Bank of America Pays $137 Million in Restitution for Fraudulent Bid-Rigging in the Muni Markets
Bank of America has agreed to pay restitution in the amount of $137 million for its part in a vast bid-rigging conspiracy in the municipal-investment contracts market, according to a Bloomberg article by Martin Z. Braun and Jeff Bliss called “Bank of America Deal in Muni Case May be ‘Tip of the Iceberg.’” See also “BofA settles muni bond probe for $137M,” by Adam O’Daniel of the Atlanta Business Chronicle. The settlement arose out of an anti-trust investigation by the U.S. Department of Justice.
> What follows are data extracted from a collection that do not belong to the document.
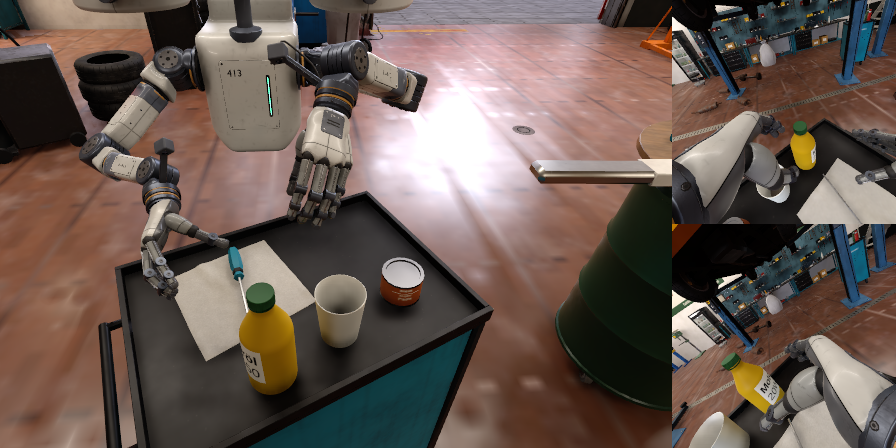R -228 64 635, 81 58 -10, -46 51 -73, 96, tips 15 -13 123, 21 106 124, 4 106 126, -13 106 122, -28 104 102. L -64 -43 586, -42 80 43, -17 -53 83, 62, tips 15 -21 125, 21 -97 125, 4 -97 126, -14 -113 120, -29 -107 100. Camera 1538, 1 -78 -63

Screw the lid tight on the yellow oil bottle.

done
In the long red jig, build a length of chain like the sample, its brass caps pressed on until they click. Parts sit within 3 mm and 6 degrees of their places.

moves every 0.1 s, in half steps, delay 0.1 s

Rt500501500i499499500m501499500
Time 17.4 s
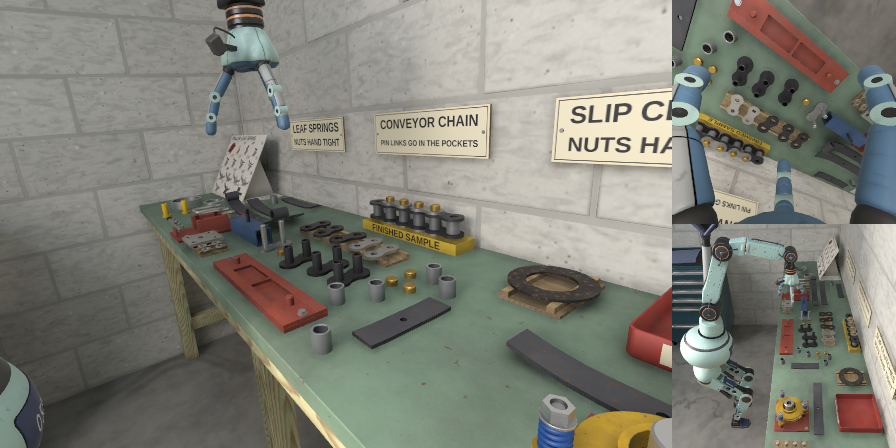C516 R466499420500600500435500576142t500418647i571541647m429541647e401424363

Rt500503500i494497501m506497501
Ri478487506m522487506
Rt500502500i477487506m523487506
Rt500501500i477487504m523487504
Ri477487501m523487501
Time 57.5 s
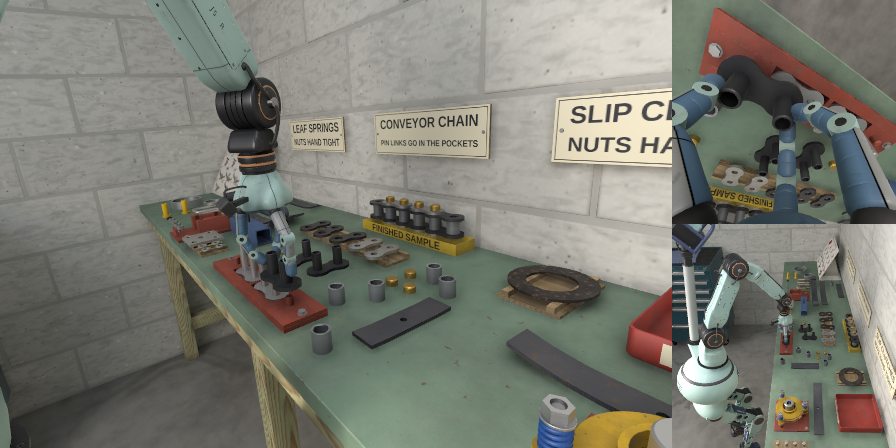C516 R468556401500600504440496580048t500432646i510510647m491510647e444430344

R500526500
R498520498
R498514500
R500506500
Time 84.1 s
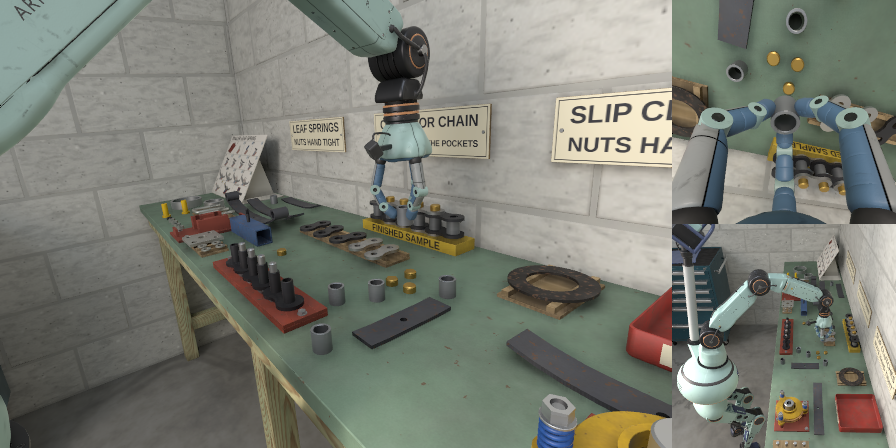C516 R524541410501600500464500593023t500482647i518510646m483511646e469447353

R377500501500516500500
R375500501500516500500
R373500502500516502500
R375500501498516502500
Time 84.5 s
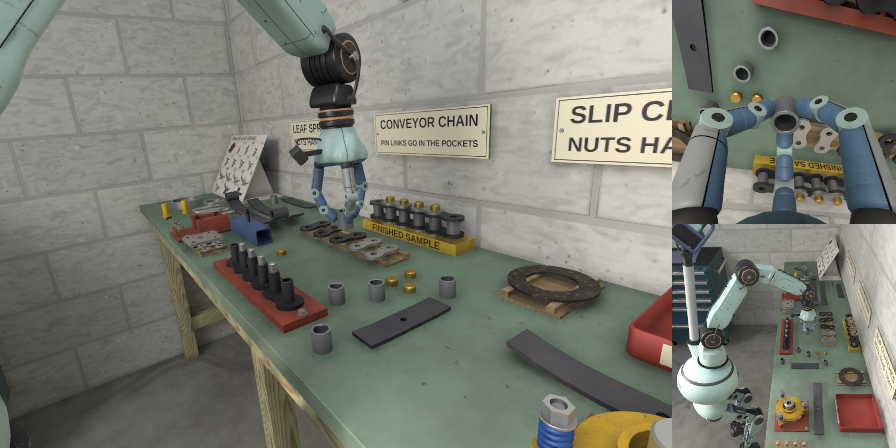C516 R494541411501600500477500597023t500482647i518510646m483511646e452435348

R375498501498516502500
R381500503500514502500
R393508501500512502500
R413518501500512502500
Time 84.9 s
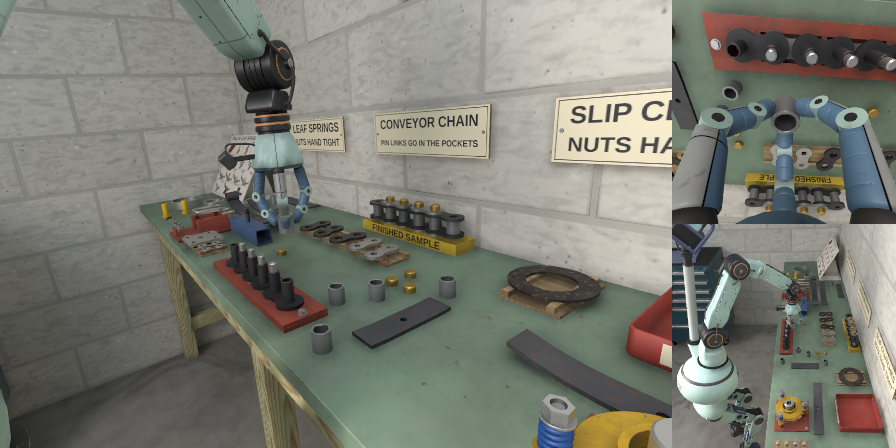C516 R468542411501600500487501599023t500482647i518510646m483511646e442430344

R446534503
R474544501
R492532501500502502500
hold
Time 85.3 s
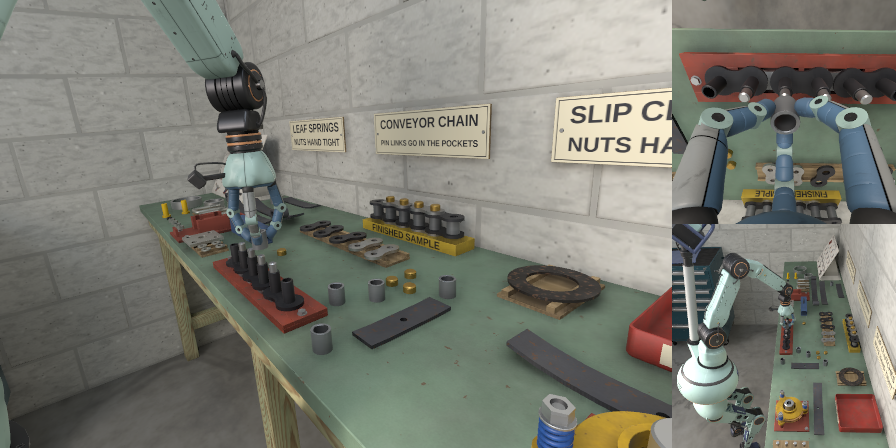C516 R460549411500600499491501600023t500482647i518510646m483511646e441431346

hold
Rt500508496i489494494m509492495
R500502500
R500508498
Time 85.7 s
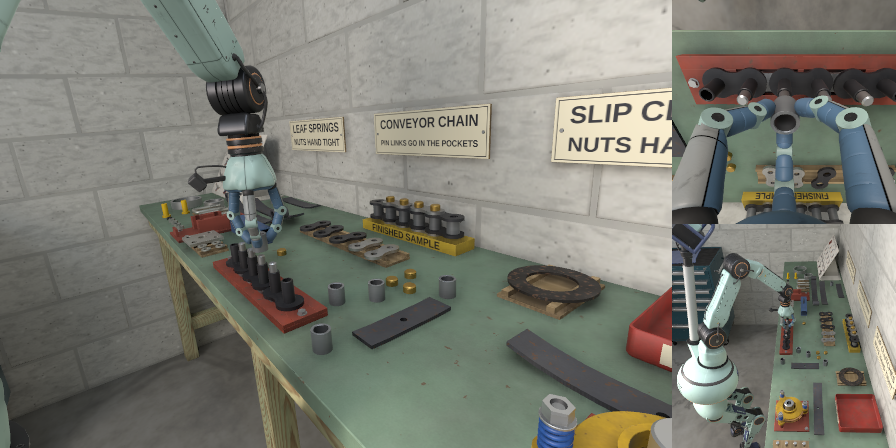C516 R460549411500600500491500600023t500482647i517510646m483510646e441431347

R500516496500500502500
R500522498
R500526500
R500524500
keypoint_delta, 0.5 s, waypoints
As the Bloomberg article suggests, many other co-conspirators could be poised to fall.
“Stay tuned to this channel -- I think you will see a lot more activity in the coming weeks and months,” Christine Varney, head of the DOJ’s antitrust division, was quoted as saying, adding: “We are committed to getting restitution, full restitution, to all the municipalities that were victims of this scheme.”
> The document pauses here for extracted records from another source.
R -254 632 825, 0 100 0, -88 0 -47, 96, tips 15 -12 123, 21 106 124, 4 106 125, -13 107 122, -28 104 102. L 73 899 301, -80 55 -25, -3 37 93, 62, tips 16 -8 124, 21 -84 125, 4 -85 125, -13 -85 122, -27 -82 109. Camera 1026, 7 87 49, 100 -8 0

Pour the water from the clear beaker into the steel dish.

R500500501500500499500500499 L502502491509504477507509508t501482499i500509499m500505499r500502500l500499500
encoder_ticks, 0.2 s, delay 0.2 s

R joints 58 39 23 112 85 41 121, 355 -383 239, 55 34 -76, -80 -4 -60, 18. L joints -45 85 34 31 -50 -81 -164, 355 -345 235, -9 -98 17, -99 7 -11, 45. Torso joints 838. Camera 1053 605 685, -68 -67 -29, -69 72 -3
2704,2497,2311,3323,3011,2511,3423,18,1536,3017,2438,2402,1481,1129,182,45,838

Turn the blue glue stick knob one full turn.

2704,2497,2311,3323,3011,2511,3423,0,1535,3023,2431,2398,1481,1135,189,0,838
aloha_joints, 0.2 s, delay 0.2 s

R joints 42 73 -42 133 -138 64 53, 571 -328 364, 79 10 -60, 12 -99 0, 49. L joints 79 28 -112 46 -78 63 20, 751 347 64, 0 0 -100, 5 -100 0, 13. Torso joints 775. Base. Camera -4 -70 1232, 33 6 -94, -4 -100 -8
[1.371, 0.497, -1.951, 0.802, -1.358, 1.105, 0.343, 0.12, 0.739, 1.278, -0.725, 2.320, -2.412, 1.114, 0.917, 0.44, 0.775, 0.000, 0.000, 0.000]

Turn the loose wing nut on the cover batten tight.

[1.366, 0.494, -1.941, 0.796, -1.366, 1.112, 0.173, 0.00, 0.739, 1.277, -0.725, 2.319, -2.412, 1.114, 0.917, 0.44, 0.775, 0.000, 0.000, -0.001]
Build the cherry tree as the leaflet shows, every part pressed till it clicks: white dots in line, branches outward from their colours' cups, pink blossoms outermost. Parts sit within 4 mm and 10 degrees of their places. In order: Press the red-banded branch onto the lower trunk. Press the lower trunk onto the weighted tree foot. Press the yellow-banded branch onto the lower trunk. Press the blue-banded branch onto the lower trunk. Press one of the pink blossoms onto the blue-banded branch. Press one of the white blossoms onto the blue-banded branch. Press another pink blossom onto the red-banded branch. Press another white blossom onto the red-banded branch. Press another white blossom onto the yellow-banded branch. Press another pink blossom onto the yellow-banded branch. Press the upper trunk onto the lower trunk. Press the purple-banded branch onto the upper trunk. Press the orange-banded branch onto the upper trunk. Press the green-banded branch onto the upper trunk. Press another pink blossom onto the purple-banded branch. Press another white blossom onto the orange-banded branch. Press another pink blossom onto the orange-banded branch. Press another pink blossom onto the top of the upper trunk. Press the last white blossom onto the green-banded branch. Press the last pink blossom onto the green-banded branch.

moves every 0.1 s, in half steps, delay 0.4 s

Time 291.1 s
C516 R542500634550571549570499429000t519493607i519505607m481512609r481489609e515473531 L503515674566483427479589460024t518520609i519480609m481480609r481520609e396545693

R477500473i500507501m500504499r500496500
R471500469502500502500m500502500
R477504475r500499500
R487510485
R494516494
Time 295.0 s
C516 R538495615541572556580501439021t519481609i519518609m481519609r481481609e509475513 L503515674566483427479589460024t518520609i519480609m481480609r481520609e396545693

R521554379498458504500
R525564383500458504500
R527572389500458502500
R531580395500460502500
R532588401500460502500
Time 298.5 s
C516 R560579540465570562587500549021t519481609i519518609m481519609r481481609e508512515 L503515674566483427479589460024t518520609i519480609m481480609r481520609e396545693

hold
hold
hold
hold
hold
Howard University law professor Andrew Gavil was quoted as saying that the Bank of America settlement is “likely the tip of the iceberg.”
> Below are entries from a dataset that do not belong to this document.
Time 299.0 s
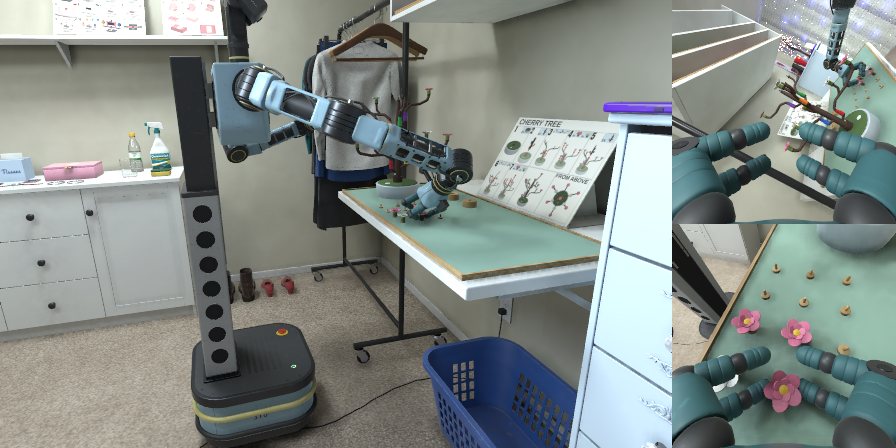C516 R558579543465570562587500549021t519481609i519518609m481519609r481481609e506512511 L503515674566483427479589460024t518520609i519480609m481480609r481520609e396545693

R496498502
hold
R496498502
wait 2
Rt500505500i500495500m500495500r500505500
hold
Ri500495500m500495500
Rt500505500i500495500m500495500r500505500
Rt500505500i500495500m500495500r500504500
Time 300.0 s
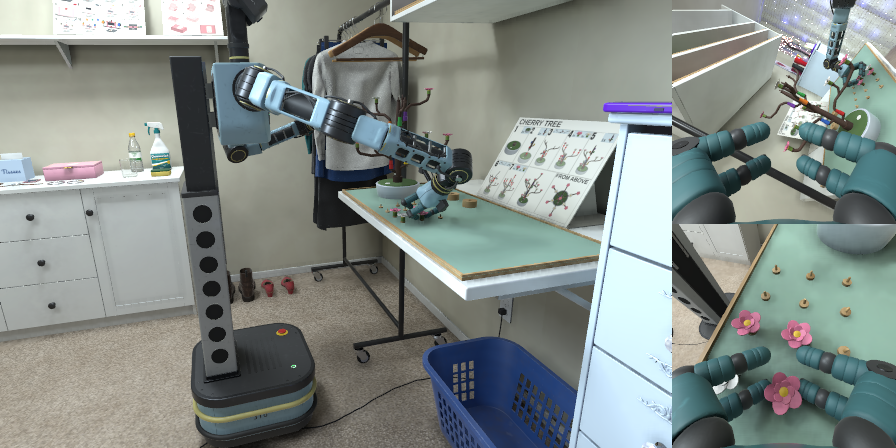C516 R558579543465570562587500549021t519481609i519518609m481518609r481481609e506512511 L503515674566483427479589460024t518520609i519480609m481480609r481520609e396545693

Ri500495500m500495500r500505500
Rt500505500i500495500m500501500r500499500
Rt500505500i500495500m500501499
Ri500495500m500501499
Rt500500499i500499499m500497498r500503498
The article said the DOJ had identified more than twelve firms, including JP Morgan Chase, UBS AG, and Societe Generale, as unindicted co-conspirators in another criminal case.
Bank conspirators circumvented the normal bidding process by allegedly bribing government officials, paying illegal kickbacks to brokers, and obtaining inside information, which enabled their them to carve up the market, fix prices, and decide who would and would not sell guaranteed investment contracts to municipal governments.
“I had conversations prior to the bid with the broker about who the bidders were going to be and who was going to win or lose,” Douglas Lee Campbell, a former executive in Bank of America’s municipal derivatives group, reportedly told a federal judge when he pleaded guilty on September 9.
Bank of America supposedly turned itself in to the Department of Justice and is receiving leniency for cooperating with the investigation. Bank of America’s settlement, which reportedly covers activities from 1997 through 2002, calls for it pay $67 million directly to affected states and $70 million to the Securities and Exchange Commission.
“Bank of America is pleased to put this matter behind it and has already voluntarily undertaken numerous remediation efforts,” the company announced proudly.